Report on your Findings¶
Review the Journal of the Run¶
You may now review the journal generated by the run:
cat journal.json
It contains the activities runs and the output of each of them.
Generate a Report¶
You can generate a PDF (or HTML, markdown…) report from the journal if you install the chaostoolkit-reporting plugin first:
chaos report --export-format=pdf journal.json report.pdf
Learnings and Responses¶
In this experiment, we proved what we guessed initially, that an expired certificate will create trouble and break the application for our users.

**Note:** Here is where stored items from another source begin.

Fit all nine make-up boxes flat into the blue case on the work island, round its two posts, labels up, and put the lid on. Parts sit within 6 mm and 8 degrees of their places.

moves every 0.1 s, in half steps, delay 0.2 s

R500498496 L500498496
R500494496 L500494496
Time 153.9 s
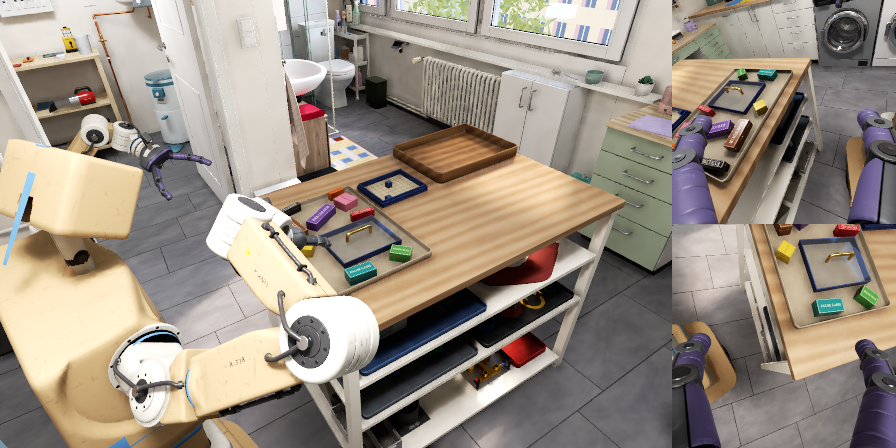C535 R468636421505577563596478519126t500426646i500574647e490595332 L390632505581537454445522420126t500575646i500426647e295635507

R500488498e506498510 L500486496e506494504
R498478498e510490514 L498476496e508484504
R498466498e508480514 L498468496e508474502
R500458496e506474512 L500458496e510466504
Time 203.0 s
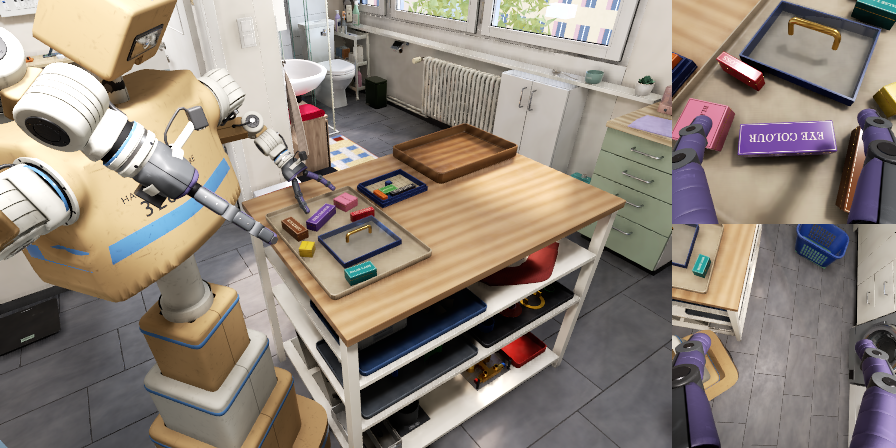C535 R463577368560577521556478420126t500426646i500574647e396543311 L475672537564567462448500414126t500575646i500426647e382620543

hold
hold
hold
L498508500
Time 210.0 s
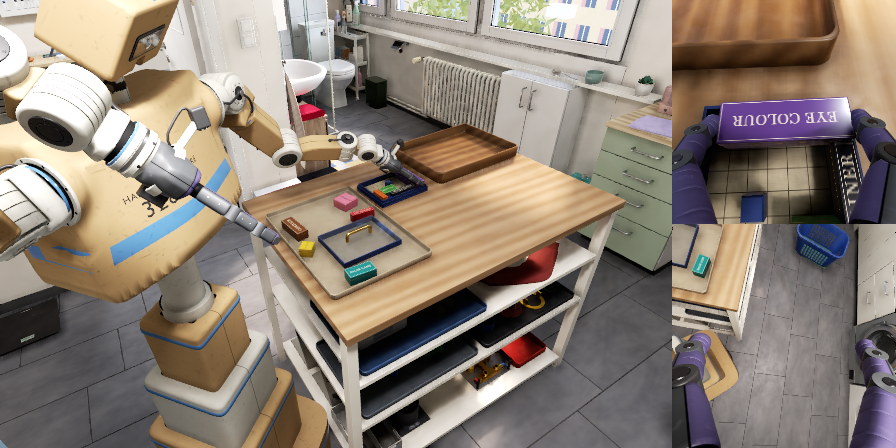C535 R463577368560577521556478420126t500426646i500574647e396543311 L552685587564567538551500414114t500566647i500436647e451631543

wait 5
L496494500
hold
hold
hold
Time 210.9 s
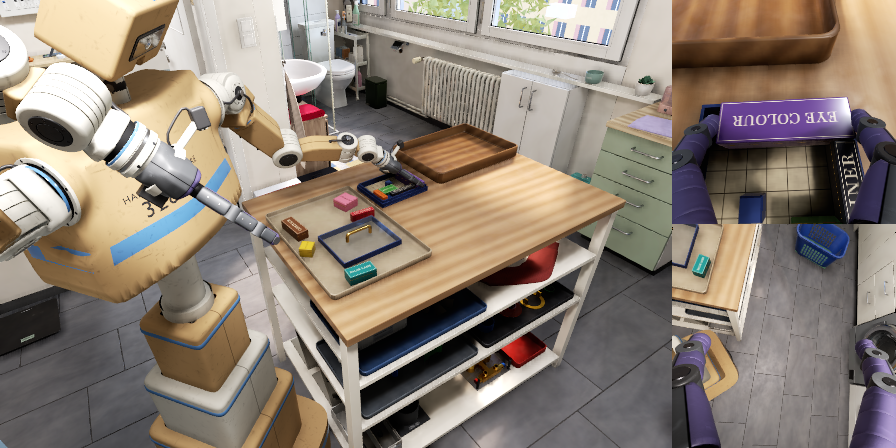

What could be the responses?
- Use a circuit-breaker to provide a more meaningful, and controlled, answer to the caller
- Prevent the service to start when the certificate it uses is expired
- Put some monitoring in place on our certificates and trigger an alert when they get close to their end date
- Move to Let’s Encrypt and renew our certs automatically
For each of these potential responses, you could create an experiment should they unearth potential new questions.
Next?¶
An experiment is never the end game. The flow should be continuous and you should create and run experiments regularly.